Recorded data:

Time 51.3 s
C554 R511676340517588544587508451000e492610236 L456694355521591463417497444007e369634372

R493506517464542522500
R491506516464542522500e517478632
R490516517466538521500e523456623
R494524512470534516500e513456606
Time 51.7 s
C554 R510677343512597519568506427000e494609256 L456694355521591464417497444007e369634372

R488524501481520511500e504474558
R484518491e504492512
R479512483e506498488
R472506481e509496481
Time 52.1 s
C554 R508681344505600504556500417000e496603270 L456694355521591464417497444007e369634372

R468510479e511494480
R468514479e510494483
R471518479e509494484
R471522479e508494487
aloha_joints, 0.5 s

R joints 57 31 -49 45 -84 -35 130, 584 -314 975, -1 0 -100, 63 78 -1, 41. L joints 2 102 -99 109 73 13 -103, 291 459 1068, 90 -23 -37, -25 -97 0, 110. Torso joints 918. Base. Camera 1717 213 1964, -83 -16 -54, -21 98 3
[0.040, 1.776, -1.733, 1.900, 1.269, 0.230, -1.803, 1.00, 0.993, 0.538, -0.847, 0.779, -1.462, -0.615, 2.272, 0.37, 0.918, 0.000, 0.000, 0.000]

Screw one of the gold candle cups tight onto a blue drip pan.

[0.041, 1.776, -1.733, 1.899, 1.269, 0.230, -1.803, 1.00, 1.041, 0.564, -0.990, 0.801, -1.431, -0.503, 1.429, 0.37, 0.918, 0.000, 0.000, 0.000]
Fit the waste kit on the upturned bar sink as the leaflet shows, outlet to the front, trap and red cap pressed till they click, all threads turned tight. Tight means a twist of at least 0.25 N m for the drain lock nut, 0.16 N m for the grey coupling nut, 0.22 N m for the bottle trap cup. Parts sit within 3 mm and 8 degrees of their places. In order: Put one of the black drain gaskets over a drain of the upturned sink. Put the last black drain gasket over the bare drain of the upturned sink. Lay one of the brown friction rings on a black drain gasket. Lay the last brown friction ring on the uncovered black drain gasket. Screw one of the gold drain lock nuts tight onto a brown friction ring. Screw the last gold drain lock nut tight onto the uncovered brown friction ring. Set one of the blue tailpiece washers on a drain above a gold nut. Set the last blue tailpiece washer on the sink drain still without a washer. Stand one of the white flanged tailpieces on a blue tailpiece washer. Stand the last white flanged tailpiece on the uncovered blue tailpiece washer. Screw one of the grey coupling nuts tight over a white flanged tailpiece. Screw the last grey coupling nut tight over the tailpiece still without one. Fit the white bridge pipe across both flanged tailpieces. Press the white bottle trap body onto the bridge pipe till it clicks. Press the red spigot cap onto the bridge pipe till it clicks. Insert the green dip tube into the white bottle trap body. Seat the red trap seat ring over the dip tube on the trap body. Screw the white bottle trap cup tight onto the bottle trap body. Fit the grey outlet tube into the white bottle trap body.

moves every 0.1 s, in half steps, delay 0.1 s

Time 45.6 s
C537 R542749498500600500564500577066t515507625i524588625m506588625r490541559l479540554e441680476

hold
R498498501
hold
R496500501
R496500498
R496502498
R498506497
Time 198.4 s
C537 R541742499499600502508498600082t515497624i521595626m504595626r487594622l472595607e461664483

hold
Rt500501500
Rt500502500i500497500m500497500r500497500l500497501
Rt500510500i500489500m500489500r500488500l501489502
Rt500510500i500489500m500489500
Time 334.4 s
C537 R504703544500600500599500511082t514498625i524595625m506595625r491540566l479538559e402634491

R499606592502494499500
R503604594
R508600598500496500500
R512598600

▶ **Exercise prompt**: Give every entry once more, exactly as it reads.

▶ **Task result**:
Time 51.3 s
C554 R511676340517588544587508451000e492610236 L456694355521591463417497444007e369634372

R493506517464542522500
R491506516464542522500e517478632
R490516517466538521500e523456623
R494524512470534516500e513456606
Time 51.7 s
C554 R510677343512597519568506427000e494609256 L456694355521591464417497444007e369634372

R488524501481520511500e504474558
R484518491e504492512
R479512483e506498488
R472506481e509496481
Time 52.1 s
C554 R508681344505600504556500417000e496603270 L456694355521591464417497444007e369634372

R468510479e511494480
R468514479e510494483
R471518479e509494484
R471522479e508494487
aloha_joints, 0.5 s

R joints 57 31 -49 45 -84 -35 130, 584 -314 975, -1 0 -100, 63 78 -1, 41. L joints 2 102 -99 109 73 13 -103, 291 459 1068, 90 -23 -37, -25 -97 0, 110. Torso joints 918. Base. Camera 1717 213 1964, -83 -16 -54, -21 98 3
[0.040, 1.776, -1.733, 1.900, 1.269, 0.230, -1.803, 1.00, 0.993, 0.538, -0.847, 0.779, -1.462, -0.615, 2.272, 0.37, 0.918, 0.000, 0.000, 0.000]

Screw one of the gold candle cups tight onto a blue drip pan.

[0.041, 1.776, -1.733, 1.899, 1.269, 0.230, -1.803, 1.00, 1.041, 0.564, -0.990, 0.801, -1.431, -0.503, 1.429, 0.37, 0.918, 0.000, 0.000, 0.000]
Fit the waste kit on the upturned bar sink as the leaflet shows, outlet to the front, trap and red cap pressed till they click, all threads turned tight. Tight means a twist of at least 0.25 N m for the drain lock nut, 0.16 N m for the grey coupling nut, 0.22 N m for the bottle trap cup. Parts sit within 3 mm and 8 degrees of their places. In order: Put one of the black drain gaskets over a drain of the upturned sink. Put the last black drain gasket over the bare drain of the upturned sink. Lay one of the brown friction rings on a black drain gasket. Lay the last brown friction ring on the uncovered black drain gasket. Screw one of the gold drain lock nuts tight onto a brown friction ring. Screw the last gold drain lock nut tight onto the uncovered brown friction ring. Set one of the blue tailpiece washers on a drain above a gold nut. Set the last blue tailpiece washer on the sink drain still without a washer. Stand one of the white flanged tailpieces on a blue tailpiece washer. Stand the last white flanged tailpiece on the uncovered blue tailpiece washer. Screw one of the grey coupling nuts tight over a white flanged tailpiece. Screw the last grey coupling nut tight over the tailpiece still without one. Fit the white bridge pipe across both flanged tailpieces. Press the white bottle trap body onto the bridge pipe till it clicks. Press the red spigot cap onto the bridge pipe till it clicks. Insert the green dip tube into the white bottle trap body. Seat the red trap seat ring over the dip tube on the trap body. Screw the white bottle trap cup tight onto the bottle trap body. Fit the grey outlet tube into the white bottle trap body.

moves every 0.1 s, in half steps, delay 0.1 s

Time 45.6 s
C537 R542749498500600500564500577066t515507625i524588625m506588625r490541559l479540554e441680476

hold
R498498501
hold
R496500501
R496500498
R496502498
R498506497
Time 198.4 s
C537 R541742499499600502508498600082t515497624i521595626m504595626r487594622l472595607e461664483

hold
Rt500501500
Rt500502500i500497500m500497500r500497500l500497501
Rt500510500i500489500m500489500r500488500l501489502
Rt500510500i500489500m500489500
Time 334.4 s
C537 R504703544500600500599500511082t514498625i524595625m506595625r491540566l479538559e402634491

R499606592502494499500
R503604594
R508600598500496500500
R512598600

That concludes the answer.